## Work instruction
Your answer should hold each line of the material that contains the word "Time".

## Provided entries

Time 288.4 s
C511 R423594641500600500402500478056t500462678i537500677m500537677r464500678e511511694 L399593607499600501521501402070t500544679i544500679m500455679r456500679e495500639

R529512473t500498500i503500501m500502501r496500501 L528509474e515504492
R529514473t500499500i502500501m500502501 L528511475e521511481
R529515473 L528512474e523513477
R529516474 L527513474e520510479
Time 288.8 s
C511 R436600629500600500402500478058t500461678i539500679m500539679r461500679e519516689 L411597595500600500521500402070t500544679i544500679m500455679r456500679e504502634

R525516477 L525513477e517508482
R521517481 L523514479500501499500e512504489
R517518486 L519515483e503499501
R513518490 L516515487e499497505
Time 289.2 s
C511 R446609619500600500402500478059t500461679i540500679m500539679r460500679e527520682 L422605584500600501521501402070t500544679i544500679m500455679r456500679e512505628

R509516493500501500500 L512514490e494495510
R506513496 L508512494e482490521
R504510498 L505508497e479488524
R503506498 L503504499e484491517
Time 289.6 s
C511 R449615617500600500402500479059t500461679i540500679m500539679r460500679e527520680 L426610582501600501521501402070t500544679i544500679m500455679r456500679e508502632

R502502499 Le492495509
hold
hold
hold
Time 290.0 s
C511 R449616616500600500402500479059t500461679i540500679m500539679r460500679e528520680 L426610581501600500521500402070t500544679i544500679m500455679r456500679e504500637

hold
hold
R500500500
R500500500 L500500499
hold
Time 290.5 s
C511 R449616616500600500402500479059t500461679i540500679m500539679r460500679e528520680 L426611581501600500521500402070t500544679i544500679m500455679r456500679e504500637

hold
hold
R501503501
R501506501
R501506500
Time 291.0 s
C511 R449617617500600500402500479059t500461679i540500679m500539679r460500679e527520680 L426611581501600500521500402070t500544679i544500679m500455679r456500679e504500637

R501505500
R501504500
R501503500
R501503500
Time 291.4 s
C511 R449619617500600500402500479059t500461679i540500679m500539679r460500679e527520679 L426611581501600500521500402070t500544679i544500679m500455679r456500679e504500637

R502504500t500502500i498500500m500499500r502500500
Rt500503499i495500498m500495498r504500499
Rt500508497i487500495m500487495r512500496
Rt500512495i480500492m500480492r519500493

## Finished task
Time 288.4 s
Time 288.8 s
Time 289.2 s
Time 289.6 s
Time 290.0 s
Time 290.5 s
Time 291.0 s
Time 291.4 s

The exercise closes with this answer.